Maximum Likelihood Estimation :
Maximum likelihood estimation (MLE) is a statistical technique used to estimate the values of parameters in a given model. It is based on the idea that the observed data is most likely to have occurred under the model with the highest probability.
To understand MLE, let’s consider two examples.
Example 1: Estimating the success rate of a coin
Suppose we have a coin that we believe to be fair (i.e., the probability of obtaining heads and tails is equal). We want to estimate the success rate of this coin using MLE. To do this, we toss the coin 10 times and obtain the following results: HTHTHTHTHT.
The probability of obtaining this sequence of tosses (HTHTHTHTHT) under the assumption that the coin is fair is 1/1024 (i.e., the probability of obtaining heads in the first toss is 1/2, the probability of obtaining tails in the second toss is 1/2, and so on).
Now, suppose we want to estimate the success rate of this coin using MLE. To do this, we consider two models:
Model 1: The coin is fair (i.e., the probability of obtaining heads is 0.5).
Model 2: The coin is biased (i.e., the probability of obtaining heads is not 0.5).
For each model, we calculate the likelihood of obtaining the sequence HTHTHTHTHT. For Model 1, the likelihood is (1/2)^10 = 1/1024. For Model 2, the likelihood is (p)^8 * (1-p)^2, where p is the probability of obtaining heads.
Since the likelihood of Model 1 is higher than the likelihood of Model 2, we conclude that the coin is likely to be fair.
Example 2: Estimating the mean of a normal distribution
Suppose we have a population with a normal distribution with unknown mean and variance. We want to estimate the mean of this population using MLE. To do this, we sample 10 observations from the population and obtain the following values: 2, 3, 4, 5, 6, 7, 8, 9, 10, 11.
The probability of obtaining this sample under the assumption that the population has a normal distribution with mean 5.5 and variance 2.25 is 0.027.
Now, suppose we want to estimate the mean of this population using MLE. To do this, we consider two models:
Model 1: The population has a normal distribution with mean 5.5 and variance 2.25.
Model 2: The population has a normal distribution with mean 6.0 and variance 2.25.

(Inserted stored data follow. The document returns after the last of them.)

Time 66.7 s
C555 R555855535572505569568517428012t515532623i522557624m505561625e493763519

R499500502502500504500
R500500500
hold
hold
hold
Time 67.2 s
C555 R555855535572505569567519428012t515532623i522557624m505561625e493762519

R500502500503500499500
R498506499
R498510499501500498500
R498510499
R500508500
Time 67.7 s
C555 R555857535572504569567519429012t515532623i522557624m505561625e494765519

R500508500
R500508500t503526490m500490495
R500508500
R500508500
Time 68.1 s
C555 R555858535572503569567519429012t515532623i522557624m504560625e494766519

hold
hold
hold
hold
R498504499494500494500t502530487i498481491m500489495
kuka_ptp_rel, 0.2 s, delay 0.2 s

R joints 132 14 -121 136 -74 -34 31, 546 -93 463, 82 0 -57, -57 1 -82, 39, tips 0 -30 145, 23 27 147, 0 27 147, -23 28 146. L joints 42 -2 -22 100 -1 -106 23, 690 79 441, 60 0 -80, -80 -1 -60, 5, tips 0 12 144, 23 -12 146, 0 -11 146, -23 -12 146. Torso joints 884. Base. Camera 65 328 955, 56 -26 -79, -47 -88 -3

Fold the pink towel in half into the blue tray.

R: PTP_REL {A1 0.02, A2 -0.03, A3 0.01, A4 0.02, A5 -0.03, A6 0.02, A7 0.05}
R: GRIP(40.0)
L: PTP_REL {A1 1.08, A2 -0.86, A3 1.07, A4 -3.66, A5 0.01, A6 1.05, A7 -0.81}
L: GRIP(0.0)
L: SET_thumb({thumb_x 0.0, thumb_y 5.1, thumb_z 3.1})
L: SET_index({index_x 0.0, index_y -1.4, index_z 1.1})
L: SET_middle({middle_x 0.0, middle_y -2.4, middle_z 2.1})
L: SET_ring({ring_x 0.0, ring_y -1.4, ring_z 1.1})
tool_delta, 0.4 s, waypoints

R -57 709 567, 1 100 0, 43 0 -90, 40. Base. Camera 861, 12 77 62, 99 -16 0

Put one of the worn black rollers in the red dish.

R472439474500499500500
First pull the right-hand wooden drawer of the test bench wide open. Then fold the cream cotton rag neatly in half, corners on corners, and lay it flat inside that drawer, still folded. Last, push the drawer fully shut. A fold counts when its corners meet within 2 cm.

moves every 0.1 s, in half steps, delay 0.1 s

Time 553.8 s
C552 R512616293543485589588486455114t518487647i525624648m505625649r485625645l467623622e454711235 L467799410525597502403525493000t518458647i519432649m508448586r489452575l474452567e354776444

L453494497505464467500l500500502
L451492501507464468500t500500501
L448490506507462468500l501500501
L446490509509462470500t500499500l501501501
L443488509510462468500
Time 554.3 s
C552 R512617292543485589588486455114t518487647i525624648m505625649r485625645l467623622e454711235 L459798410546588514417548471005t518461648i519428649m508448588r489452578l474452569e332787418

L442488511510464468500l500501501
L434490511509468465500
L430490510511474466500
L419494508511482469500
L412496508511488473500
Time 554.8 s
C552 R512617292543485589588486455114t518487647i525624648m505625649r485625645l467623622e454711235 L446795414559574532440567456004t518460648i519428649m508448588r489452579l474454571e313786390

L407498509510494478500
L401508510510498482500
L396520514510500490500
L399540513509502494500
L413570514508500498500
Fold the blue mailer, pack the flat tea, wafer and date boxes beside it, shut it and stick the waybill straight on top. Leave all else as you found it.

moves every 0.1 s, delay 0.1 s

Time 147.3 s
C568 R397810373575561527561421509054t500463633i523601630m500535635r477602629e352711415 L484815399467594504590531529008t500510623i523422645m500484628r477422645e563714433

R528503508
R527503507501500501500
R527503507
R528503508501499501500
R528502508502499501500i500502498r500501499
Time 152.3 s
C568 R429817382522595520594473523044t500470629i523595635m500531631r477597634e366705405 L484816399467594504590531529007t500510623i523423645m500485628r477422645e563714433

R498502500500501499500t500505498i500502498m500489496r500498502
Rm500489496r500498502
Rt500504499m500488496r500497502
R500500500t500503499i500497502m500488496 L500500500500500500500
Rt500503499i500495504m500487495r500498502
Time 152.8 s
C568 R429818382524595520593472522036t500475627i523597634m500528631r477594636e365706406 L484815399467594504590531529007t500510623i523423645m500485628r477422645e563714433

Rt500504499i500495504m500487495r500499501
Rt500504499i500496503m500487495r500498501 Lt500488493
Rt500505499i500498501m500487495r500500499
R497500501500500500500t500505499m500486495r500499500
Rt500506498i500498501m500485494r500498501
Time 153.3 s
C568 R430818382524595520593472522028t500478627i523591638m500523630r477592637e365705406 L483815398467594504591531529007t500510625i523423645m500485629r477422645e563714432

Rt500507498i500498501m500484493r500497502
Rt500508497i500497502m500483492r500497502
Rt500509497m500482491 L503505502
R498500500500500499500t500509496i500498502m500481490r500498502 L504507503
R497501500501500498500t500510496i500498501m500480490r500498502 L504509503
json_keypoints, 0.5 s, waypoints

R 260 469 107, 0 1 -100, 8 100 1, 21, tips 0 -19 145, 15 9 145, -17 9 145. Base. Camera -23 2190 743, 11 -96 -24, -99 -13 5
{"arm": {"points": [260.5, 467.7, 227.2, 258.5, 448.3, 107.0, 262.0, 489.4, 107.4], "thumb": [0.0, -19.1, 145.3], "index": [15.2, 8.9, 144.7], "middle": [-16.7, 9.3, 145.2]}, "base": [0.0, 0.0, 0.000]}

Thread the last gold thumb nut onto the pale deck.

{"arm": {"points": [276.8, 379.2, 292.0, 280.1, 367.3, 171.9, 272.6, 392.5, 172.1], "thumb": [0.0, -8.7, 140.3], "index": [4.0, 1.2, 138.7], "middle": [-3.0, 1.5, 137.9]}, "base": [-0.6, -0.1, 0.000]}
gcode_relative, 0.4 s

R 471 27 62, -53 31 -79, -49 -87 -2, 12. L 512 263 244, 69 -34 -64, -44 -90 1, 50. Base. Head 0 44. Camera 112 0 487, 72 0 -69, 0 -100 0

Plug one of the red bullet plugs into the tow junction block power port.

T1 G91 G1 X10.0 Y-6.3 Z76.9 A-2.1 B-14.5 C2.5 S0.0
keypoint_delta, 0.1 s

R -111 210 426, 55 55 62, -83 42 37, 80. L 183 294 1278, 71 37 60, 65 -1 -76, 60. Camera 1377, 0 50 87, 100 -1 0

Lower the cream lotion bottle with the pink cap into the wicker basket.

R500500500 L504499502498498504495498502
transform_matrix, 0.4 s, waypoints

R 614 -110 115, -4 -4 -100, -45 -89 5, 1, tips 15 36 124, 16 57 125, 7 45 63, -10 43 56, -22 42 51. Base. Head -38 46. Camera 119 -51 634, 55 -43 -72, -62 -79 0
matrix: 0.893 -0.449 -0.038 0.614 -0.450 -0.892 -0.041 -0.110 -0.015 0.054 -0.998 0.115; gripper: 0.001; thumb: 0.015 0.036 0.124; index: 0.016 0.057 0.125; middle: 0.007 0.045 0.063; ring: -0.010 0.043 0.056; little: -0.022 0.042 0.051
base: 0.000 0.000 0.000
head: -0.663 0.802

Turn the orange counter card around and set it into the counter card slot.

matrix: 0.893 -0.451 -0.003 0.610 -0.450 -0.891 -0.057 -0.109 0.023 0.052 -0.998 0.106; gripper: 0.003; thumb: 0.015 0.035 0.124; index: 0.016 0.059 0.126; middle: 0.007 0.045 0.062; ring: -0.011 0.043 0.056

For each model, we calculate the likelihood of obtaining the sample (2, 3, 4, 5, 6, 7, 8, 9, 10, 11). For Model 1, the likelihood is 0.027. For Model 2, the likelihood is 0.016.
Since the likelihood of Model 1 is higher than the likelihood of Model 2, we conclude that the population is likely to have a normal distribution with mean 5.5 and variance 2.25.
In summary, maximum likelihood estimation is a statistical technique used to estimate the values of parameters in a given model. It is based on the idea that the observed data is most likely to have occurred under the model with the highest probability. It is used in a variety of applications, including estimating the success rate of a coin and estimating the mean of a normal distribution.